Из сановников кое-кто дремал, другие устало разговаривали. Все ждали. Большинство не обнаруживало признаков особого горя — оттого ли, что и не чувствовало его, оттого ли, что скорбь умерялась оживляющим действием близкой большой перемены, или же просто по привычке светских, придворных людей скрывать проявления каких бы то ни было сильных чувств. Но были и исключения. Глубокая, искренняя скорбь запечатлелась на лице тяжело сидевшего в кресле Александра Сергеевича Строганова. Этот старик, лишенный честолюбия, один из богатейших людей в России, которому государыня ничего не могла дать, искренне и бескорыстно любил Екатерину. Он любил ее общество, любил ее остроумие, преклонялся перед ее ученостью и умением обращаться с людьми и по-христиански прощал ей всю жизнь ее слабости, ему, по его темпераменту, особенно чуждые. Он думал теперь о величии царствования Екатерины, об ее победах, об ее заслугах перед Россией; думал о том, что никогда больше не будет играть с матушкой ни в вист, ни в макао, ни в мушку, никогда больше не услышит ее голоса с так смешившим его немецким акцентом… Слезы застилали ему глаза.

В комнату вошла косая полоса бледного света. Дверь из спальной императрицы открылась, и на пороге появился лейб-медик Роджерсон. Мгновенно наступила мертвая тишина. Только несколько человек успело подняться С кресел и Александр Андреевич Безбородко, сорвавшись с подоконника, мелкими шажками пробежал вперед. Роджер-сон недовольным взором обвел комнату и сказал медленно, вполголоса, на затрудненном французском языке:

— Господа, прошу разговаривать тише…

Легкая, еле слышная волна точно разочарованного гула пронеслась по комнате. Люди, поднявшиеся с кресел, опять уселись плотнее. Но Александр Андреевич прирос к полу против открытой двери, с ужасом глядя мимо Роджерсона на белое пятно посредине выстланной красным ковром спальной. Его особенно поразило то, что императрица лежала на полу (врачи не решились перенести ее на кровать). Спальная была полутемна по стенам. Но посредине против двери горело несколько свечей в розовых колпачках. Перед тюфяком на коленях стоял, с отведенной свечой в левой руке, один из врачей и платочками, которые, удерживая рыдания, подавала ему Марья Саввишна Перекусихина, вытирал черную пену, струившуюся с губ государыни. Лицо Екатерины было страшно. Оно беспрерывно меняло цвет: из желто-бледного вдруг, наливаясь кровью, становилось багрово-красным, затем снова быстро желтело. В двух шагах от тюфяка в неестественной позе, устремив неподвижный, застывший взор на государыню, заломив перед грудью руки, стояла на коленях толстая безобразная eprouveuse[13] — Анна Степановна Протасова…

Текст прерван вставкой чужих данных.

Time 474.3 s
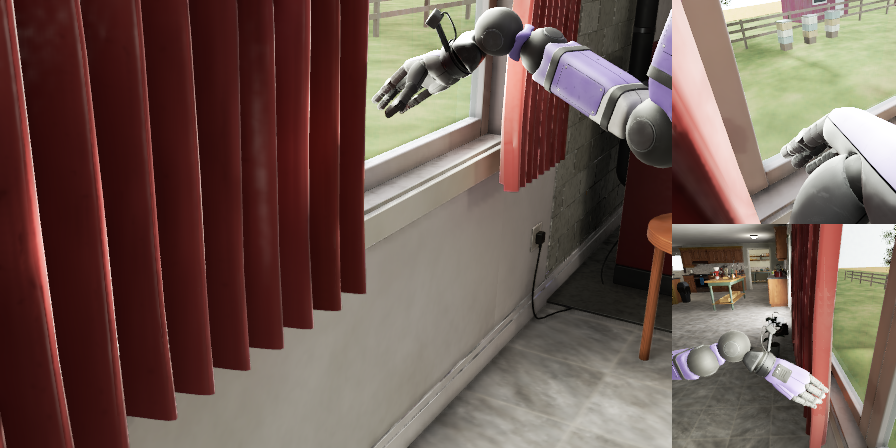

Марья Саввишна вдруг тяжело поднялась с колен, передала врачу платочек, подошла к двери со свечой и, сердито потащив за рукав Роджерсона, резким, хоть бесшумным, движением закрыла дверь. Снова поднялась волна гула, почти столь же громкая, как прежде. Александр Андреевич остался в своей неподвижной позе, с полуоткрытым ртом и широко раздвинутыми ногами, чуть согнутыми у колен. Позади него сановники из вновь пришедших вполголоса обменивались впечатлениями: один из них в боковой стене спальной успел разглядеть дверь уборной, в которой случилось несчастье. Бойкий старичок как будто сокрушенно, но не без удовольствия рассказывал соседям, в каком виде была найдена Зотовым императрица. Все морщились, слушая подробности его рассказа. Кто-то вдруг шепотом, с расширенными глазами, напомнил пророчество Андрея Враля: Андрей Враль, умирая, предсказывал, что Екатерина Ц погибнет позорной смертью. В уме Александра Андреевича тоскливо зашевелился вопрос: какой такой Андрей Враль? И тотчас он вспомнил, что под этой шутливой кличкой был когда-то заточен государыней в ревельский каземат (и умер там) знаменитый митрополит Арсений Мацеевич, борец за вольности православной церкви. Александру Андреевичу вдруг стало уж совсем нехорошо, хоть он был ни при чем в деле митрополита Арсения. Шатаясь, он отошел к своему окну. Но его место на подоконнике было занято бойким поручиком.

вернуться

9

Можно подумать, что это заразительно (франц.)

вернуться

10

Это так, как я имею честь сообщить вам (франц.)

вернуться

11

Честное слово (франц.)

вернуться

12

Эта толпа! (франц.)

вернуться

13

испытательница (франц.)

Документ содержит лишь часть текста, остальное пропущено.